INDiA: High-performing motor drives for equipment such as security cameras, cash dispensers, ticketing machines, stage-lighting, printers and vending machines can now be realized more quickly, at lower cost and higher performance using a complete motor-control system on a chip perfected by STMicroelectronics.
The ‘digital SPIN’, or dSPIN, combines all the necessary digital control, analog measurement, and power electronic circuitry for controlling stepper motors using ST’s advanced BCD fabrication process. It is the first device in ST’s new dSPIN family of monolithic motor-control ICs that will bypass specialized hardware and software design tasks, reduce component count and pc-board area, and speed up time to market.
Implementing the motor-control calculations in hardware simplifies software design by requiring only acceleration, deceleration, speed and target position commands from the application microcontroller. This frees microcontroller resources to support other differentiating features.

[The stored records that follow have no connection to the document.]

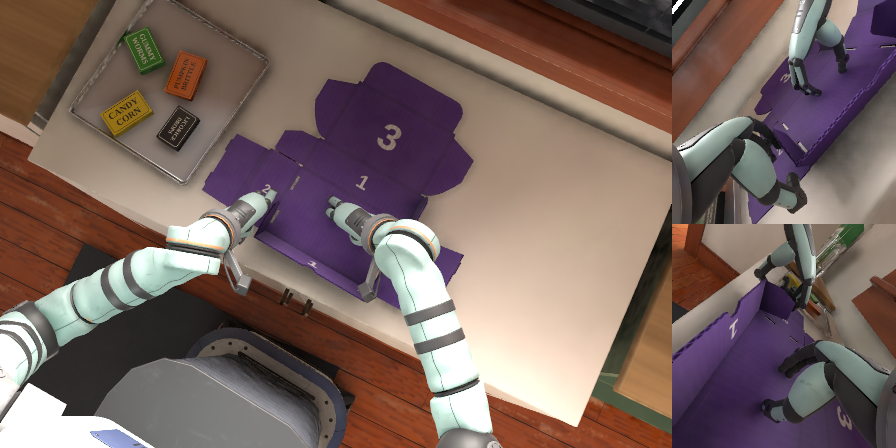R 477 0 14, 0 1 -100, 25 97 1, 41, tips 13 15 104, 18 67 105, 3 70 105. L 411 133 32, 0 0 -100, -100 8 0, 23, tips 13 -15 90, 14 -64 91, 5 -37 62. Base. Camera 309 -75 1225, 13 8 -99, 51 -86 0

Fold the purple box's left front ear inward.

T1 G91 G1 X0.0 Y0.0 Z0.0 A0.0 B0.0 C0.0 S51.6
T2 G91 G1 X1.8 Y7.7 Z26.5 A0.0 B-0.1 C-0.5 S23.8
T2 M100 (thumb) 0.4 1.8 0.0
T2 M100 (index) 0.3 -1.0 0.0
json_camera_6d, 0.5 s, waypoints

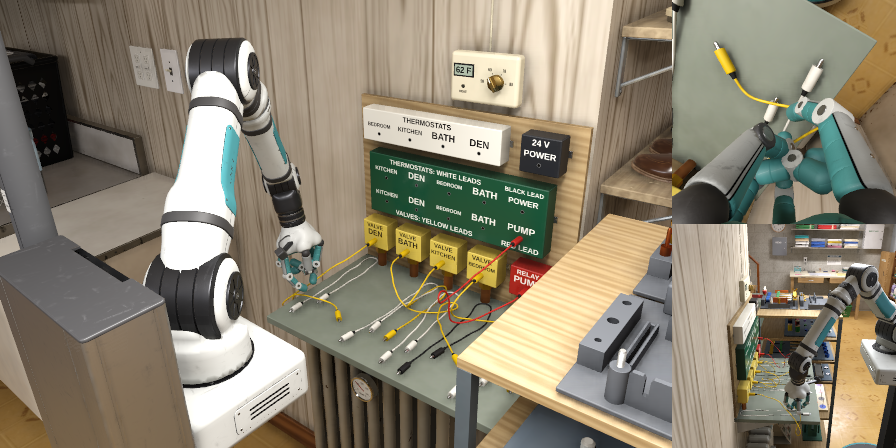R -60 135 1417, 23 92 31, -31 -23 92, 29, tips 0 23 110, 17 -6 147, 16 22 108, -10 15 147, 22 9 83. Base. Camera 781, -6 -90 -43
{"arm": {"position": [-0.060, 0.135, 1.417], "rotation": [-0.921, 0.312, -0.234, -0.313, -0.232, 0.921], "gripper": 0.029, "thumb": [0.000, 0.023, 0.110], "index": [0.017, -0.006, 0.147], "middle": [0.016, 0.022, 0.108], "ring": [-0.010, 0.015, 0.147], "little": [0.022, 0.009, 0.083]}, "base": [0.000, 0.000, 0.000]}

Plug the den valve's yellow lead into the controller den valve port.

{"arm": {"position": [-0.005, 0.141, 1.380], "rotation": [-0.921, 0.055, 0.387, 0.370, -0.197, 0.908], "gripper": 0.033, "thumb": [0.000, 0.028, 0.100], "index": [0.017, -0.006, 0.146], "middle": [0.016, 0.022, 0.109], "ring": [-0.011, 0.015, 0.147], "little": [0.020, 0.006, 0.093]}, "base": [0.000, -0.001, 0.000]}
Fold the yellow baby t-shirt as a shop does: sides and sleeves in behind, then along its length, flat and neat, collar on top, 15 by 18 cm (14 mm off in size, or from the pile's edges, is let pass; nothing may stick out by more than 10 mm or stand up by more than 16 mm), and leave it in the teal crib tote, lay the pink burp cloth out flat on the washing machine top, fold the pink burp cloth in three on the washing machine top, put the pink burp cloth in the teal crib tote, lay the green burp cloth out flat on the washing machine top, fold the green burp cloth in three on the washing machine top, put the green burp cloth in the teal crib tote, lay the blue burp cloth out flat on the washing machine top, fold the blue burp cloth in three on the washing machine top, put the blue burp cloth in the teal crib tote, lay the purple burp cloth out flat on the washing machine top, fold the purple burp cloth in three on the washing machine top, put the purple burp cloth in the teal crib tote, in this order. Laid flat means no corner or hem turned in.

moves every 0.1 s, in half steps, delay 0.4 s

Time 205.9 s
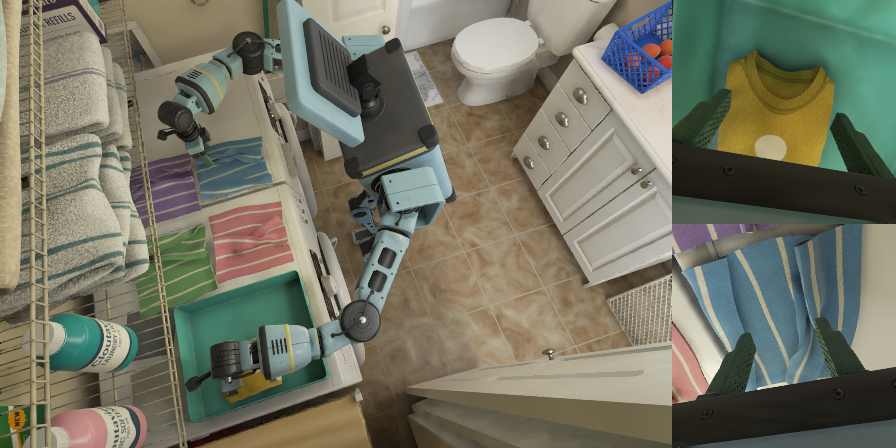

In addition to increasing integration over competing solutions, the dSPIN ensures extremely smooth movement of the motor by using an innovative voltage-mode control algorithm. The voltage-mode approach allows full digital control, feeding the motor phases with an accurate sinusoidal waveform and resulting in position resolution of 128 microsteps per step. Other advantages include reduced resonances, mechanical noise and low-speed vibration, as well as reduced speed and torque ripple at low speeds.
“The dSPIN, with its integrated digital control core, extends the ST PowerSPIN product platform and delivers superior performance and value at the system level,” said Pietro Menniti, Group Vice-President and General Manager of the Industrial and Power Conversion Division, STMicroelectronics.
“Nowadays, motor-controlled applications require very high performance in term of resolution, motion smoothness and system robustness. The high steps resolution, the digital motion management, the full set of protections and a dual H-bridge power switch array connecting directly to motor phases, enable the dSPIN to deliver a competitive edge in applications requiring one or more motors up to 100W.”
ST has taken advantage of analog integration using its advanced BCD process to implement rich protection features on the chip. These include over-temperature protection, low bus voltage protection, non-dissipative over-current protection and motor stall detection, thereby simplifying the design of fully protected solutions for today’s most demanding applications.